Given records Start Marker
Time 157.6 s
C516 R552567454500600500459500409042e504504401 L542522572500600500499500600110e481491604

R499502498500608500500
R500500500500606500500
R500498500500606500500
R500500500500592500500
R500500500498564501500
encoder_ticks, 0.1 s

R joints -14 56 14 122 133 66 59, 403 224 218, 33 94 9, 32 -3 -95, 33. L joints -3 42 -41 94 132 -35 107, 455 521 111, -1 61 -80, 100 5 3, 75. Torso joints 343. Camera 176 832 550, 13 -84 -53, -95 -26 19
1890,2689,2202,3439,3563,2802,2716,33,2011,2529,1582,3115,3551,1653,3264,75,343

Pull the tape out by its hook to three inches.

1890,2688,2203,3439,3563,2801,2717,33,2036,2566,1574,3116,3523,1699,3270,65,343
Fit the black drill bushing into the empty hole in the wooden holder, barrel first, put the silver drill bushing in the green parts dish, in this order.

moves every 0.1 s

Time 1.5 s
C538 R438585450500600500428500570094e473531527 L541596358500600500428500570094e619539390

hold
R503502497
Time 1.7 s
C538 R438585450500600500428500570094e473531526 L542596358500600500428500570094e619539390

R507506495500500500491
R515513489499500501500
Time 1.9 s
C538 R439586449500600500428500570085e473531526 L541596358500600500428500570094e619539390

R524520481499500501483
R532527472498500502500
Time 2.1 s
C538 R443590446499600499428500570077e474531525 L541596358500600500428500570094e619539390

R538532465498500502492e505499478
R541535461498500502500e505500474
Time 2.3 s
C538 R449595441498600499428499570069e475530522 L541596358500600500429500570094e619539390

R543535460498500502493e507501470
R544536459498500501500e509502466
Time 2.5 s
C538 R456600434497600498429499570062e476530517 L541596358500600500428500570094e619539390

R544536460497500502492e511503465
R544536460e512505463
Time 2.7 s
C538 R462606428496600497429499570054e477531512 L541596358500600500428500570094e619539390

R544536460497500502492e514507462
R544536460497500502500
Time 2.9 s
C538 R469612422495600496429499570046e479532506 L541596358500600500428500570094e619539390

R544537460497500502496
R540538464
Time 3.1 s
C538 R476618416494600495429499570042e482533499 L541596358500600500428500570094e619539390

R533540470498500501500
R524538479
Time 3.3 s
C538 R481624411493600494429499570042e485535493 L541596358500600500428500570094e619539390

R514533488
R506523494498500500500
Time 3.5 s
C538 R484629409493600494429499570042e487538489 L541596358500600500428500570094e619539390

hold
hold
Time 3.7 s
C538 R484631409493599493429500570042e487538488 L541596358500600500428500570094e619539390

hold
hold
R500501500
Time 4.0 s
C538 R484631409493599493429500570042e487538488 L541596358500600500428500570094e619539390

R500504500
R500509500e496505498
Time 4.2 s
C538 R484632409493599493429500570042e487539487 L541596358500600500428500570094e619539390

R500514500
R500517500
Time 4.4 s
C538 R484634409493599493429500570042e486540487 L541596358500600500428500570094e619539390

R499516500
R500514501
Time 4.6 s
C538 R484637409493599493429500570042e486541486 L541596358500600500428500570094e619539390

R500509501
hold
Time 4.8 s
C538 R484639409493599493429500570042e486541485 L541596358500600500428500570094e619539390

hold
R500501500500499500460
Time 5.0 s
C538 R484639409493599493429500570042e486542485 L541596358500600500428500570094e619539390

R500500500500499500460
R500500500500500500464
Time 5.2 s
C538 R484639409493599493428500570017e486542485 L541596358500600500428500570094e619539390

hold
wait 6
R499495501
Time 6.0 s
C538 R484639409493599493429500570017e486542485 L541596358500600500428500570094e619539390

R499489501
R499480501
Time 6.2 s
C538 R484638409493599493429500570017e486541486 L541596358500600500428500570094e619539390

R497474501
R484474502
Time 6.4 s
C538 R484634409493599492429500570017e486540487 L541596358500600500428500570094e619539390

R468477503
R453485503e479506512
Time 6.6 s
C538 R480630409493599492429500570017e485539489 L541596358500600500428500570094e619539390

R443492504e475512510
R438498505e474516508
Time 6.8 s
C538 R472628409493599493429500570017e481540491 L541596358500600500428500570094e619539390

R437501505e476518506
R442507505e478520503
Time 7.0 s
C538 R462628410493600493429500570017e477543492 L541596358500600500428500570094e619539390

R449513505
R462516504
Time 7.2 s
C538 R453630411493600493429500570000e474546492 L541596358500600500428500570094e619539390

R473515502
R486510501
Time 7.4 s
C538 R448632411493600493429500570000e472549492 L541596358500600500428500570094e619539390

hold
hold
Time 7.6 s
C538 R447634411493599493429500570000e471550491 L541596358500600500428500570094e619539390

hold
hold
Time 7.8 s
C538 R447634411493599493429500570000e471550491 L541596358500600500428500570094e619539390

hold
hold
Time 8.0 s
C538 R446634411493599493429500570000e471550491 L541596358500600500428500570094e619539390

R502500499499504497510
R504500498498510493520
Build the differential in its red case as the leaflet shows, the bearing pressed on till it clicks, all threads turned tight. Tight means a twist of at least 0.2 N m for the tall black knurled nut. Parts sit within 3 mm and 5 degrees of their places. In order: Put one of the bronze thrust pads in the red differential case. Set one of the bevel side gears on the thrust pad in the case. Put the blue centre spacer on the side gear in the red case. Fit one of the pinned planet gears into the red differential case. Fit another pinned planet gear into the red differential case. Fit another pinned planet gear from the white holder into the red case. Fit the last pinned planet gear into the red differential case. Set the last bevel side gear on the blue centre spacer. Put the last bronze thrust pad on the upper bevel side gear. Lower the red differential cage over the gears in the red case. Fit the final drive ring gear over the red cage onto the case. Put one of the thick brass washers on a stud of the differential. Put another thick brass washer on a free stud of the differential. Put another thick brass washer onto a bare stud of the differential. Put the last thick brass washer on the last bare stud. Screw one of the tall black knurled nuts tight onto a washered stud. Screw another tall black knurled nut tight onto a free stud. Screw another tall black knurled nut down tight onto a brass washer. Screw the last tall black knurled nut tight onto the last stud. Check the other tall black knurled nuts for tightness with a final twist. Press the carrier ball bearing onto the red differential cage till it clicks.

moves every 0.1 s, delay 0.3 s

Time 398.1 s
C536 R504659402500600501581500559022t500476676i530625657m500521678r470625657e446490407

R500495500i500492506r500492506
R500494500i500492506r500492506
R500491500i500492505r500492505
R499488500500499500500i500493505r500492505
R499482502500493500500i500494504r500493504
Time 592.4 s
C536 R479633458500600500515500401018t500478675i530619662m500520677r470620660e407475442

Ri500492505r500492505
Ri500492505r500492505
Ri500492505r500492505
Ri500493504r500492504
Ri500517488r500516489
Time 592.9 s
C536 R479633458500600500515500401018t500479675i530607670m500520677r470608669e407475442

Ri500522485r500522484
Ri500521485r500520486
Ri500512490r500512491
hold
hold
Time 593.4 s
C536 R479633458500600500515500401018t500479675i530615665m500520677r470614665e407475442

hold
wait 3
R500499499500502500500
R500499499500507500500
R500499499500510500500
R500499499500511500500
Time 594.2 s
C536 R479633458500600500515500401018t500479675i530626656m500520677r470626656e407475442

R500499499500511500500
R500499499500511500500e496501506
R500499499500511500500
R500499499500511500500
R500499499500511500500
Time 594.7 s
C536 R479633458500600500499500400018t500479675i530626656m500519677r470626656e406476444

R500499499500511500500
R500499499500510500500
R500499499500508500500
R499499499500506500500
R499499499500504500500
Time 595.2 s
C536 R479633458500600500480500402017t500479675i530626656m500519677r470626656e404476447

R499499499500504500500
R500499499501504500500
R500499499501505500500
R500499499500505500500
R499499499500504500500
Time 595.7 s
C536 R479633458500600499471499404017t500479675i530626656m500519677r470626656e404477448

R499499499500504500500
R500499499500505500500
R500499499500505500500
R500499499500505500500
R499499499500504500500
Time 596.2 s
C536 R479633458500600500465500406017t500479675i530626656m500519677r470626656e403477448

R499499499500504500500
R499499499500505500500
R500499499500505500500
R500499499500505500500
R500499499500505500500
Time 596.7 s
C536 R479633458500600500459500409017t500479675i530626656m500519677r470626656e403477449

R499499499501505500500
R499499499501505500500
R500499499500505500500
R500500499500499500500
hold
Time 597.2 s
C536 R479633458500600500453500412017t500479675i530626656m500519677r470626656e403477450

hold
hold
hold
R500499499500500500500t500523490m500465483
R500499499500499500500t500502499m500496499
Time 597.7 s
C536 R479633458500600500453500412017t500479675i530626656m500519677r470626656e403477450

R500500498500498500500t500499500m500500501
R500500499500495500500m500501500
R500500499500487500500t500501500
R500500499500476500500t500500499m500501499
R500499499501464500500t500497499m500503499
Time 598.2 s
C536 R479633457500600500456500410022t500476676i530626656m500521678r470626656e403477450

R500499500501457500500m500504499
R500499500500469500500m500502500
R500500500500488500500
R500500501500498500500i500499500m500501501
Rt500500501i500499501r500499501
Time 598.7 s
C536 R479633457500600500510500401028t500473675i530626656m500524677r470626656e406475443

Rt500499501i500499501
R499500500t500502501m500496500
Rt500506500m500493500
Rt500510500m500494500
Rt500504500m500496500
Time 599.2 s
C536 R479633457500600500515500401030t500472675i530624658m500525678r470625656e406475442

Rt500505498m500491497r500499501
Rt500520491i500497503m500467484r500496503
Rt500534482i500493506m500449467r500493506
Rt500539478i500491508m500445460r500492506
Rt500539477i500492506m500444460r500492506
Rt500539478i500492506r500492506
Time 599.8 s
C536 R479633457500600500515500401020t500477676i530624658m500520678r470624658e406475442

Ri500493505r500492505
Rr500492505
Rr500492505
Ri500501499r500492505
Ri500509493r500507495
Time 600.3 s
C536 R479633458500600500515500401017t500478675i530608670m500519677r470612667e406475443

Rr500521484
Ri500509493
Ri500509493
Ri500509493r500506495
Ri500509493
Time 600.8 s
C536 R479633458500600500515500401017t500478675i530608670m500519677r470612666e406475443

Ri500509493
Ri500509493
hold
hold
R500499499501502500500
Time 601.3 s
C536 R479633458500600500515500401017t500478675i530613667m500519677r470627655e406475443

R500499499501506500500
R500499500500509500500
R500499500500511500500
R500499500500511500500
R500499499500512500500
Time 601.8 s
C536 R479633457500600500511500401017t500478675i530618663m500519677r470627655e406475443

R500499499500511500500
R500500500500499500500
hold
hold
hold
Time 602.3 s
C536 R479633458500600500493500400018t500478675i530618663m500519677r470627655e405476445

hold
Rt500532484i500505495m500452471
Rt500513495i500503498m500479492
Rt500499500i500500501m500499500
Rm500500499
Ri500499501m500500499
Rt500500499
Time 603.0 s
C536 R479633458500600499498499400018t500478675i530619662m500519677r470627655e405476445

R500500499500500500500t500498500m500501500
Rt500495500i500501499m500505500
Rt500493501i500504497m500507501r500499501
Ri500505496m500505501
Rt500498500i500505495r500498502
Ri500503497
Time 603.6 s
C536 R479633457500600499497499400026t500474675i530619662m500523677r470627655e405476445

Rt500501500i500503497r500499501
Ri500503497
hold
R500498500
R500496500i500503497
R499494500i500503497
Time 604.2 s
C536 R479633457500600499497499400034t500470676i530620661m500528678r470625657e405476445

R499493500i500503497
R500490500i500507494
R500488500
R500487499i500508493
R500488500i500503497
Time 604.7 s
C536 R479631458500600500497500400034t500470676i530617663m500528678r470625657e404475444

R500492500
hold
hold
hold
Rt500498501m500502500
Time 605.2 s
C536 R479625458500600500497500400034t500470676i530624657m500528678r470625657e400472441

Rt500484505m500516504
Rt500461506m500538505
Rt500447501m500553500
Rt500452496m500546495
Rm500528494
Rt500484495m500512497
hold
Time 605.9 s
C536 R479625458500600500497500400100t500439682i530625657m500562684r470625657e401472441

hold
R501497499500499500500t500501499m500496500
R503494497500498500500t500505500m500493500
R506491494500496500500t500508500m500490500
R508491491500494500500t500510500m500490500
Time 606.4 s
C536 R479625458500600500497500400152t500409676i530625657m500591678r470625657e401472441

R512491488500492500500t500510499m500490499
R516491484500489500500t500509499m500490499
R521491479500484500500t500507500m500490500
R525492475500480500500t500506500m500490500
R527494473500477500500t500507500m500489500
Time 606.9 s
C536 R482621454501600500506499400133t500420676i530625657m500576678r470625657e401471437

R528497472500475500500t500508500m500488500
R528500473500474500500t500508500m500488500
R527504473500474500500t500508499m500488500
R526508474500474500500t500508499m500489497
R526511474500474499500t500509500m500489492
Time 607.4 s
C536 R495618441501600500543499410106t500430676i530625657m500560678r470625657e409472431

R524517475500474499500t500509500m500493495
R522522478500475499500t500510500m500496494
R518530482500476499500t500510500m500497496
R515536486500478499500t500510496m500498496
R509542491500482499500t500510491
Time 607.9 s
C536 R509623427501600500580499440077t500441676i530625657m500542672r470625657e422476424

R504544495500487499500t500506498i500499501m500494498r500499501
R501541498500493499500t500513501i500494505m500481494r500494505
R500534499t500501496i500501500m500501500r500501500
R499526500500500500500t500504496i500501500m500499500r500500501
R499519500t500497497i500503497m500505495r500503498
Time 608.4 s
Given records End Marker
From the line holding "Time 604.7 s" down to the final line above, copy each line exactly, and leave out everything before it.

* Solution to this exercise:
Time 604.7 s
C536 R479631458500600500497500400034t500470676i530617663m500528678r470625657e404475444

R500492500
hold
hold
hold
Rt500498501m500502500
Time 605.2 s
C536 R479625458500600500497500400034t500470676i530624657m500528678r470625657e400472441

Rt500484505m500516504
Rt500461506m500538505
Rt500447501m500553500
Rt500452496m500546495
Rm500528494
Rt500484495m500512497
hold
Time 605.9 s
C536 R479625458500600500497500400100t500439682i530625657m500562684r470625657e401472441

hold
R501497499500499500500t500501499m500496500
R503494497500498500500t500505500m500493500
R506491494500496500500t500508500m500490500
R508491491500494500500t500510500m500490500
Time 606.4 s
C536 R479625458500600500497500400152t500409676i530625657m500591678r470625657e401472441

R512491488500492500500t500510499m500490499
R516491484500489500500t500509499m500490499
R521491479500484500500t500507500m500490500
R525492475500480500500t500506500m500490500
R527494473500477500500t500507500m500489500
Time 606.9 s
C536 R482621454501600500506499400133t500420676i530625657m500576678r470625657e401471437

R528497472500475500500t500508500m500488500
R528500473500474500500t500508500m500488500
R527504473500474500500t500508499m500488500
R526508474500474500500t500508499m500489497
R526511474500474499500t500509500m500489492
Time 607.4 s
C536 R495618441501600500543499410106t500430676i530625657m500560678r470625657e409472431

R524517475500474499500t500509500m500493495
R522522478500475499500t500510500m500496494
R518530482500476499500t500510500m500497496
R515536486500478499500t500510496m500498496
R509542491500482499500t500510491
Time 607.9 s
C536 R509623427501600500580499440077t500441676i530625657m500542672r470625657e422476424

R504544495500487499500t500506498i500499501m500494498r500499501
R501541498500493499500t500513501i500494505m500481494r500494505
R500534499t500501496i500501500m500501500r500501500
R499526500500500500500t500504496i500501500m500499500r500500501
R499519500t500497497i500503497m500505495r500503498
Time 608.4 s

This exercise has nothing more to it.